Every six months, I drink a vile potion of barium mixed with some sort of artificial flavoring. The berry is the easiest to force down, although I have recently discovered cappuccino, which is a close second. I extend my arm and a nurse searches for a good vein into which to inject the radioactive dye. After several pokes, I suggest that they use my port. They aren’t trained to access it in this department or so I am told. Ah, modern medicine with narrow specialties. The lights are dimmed, and I sit quietly for an hour while the stuff makes its way through my circulatory system. It can’t be good for me to have that kind of poison in my body, I figure, but I am left with little choice. Finally, I am led into the procedure room where I am told to lie on a narrow table which slowly moves through the long tube, taking pictures of every inch of my body. The process seems to take forever, and I make use of the time humming show tunes. I am grateful that I am not claustrophobic. Of course, I talk to God, praying that the film doesn’t light up like the Christmas tree at Rockefeller Center.




The technician helps me off the table and tells me to drink lots of water over the next twenty-hour hours. Then, he launches into his spiel about the results being forwarded to my oncologist. I mentally calculate when I might be notified, factoring in the number of folks whose hands must touch the report before it is marked official. The waiting is the hardest part. If I had patience, I'd be a doctor. Yes, I know, bad pun. I may have used it before. Sorry.


Most people happily exist without knowing what could happen, what uncertainty awaits them. They don’t think of adverse outcomes or fret about sinister possibilities. They don’t worry about tomorrow and freely live in a place called denial. No, they don’t fear that which has not yet happened. Gee, I envy those folks. I used to be one of them.


When you have cancer, you are robbed of peace, forced to live on the edge. You have walked over a threshold you didn’t know existed into a new place where life is different. Completely different. Your neatly ordered days have been rearranged, and you learn that in the blink of an eye, everything can change because, well, it already has. Certainly, our bodies are hardwired to want to survive, so we listen to the internal rhythm, focus on each labored breath, each random ache or strange symptom. We embrace life as we stay spiritually connected. (Warning: analogy ahead.) Experience always alters perception, but let me put it this way: it is kind of like being abducted by pirates. Forced to walk the plank, you stand on the end of the board surveying the churning waters of the Cancer Sea below. You try to determine if you will be able to untie the restrains, Houdini-style, and then, wonder how far you can swim. Oh, and did I mention the sharks? Of course, you pray for a reprieve, a last minute dispensation that escorts you back into the boat and hands you a mug of rum. Yup, that’s a pretty accurate description of scan day.
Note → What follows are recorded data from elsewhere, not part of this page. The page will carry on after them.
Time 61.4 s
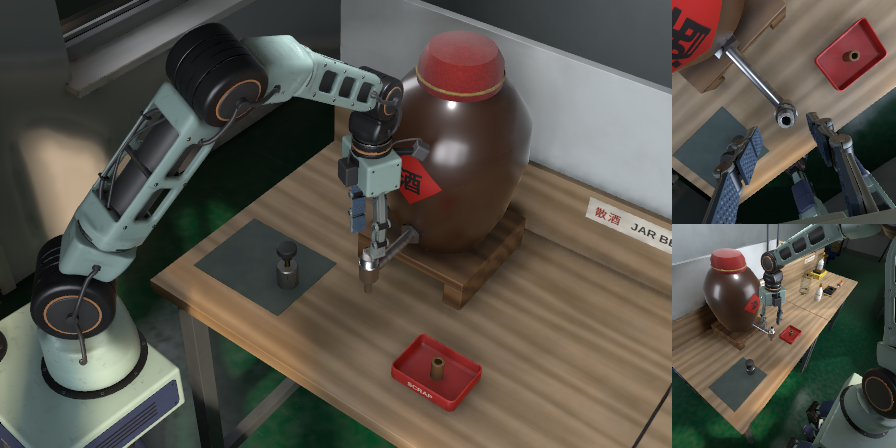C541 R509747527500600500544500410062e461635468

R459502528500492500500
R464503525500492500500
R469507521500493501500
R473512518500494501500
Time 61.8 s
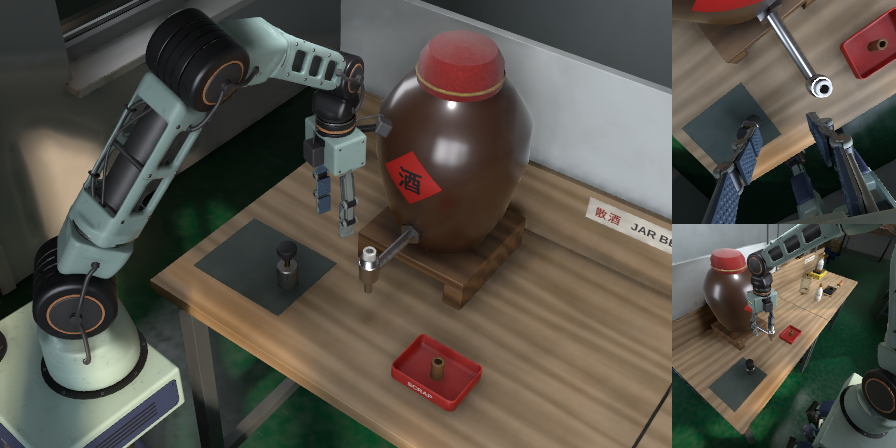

I have lost count of how many of these exams I have endured. I know that I have had seven of the big ones, with the fancy equipment and the huge copays. And there have been the less complicated ones, progress reports, so to speak. To break the ice with the technicians, I always make my standard joke about wondering when I will begin to glow in the dark. Most try not to roll their eyes. I am sure they hear it on a daily basis. Here is my scorecard: twice, I have received the phone call with bad news, and the other times, I have celebrated a good report. Like Forrest Gump’s box of chocolates, you never know what you are going to get.


I live in a lovely bubble of gratitude. No joke: it is quite the magical place to be. I know that given my diagnosis, each moment is precious, and I try not to take anything for granted. A clear scan gives me permission to exhale, to embrace my days with gusto. Well, at least for the next six months.


Keep me in your prayers, will you?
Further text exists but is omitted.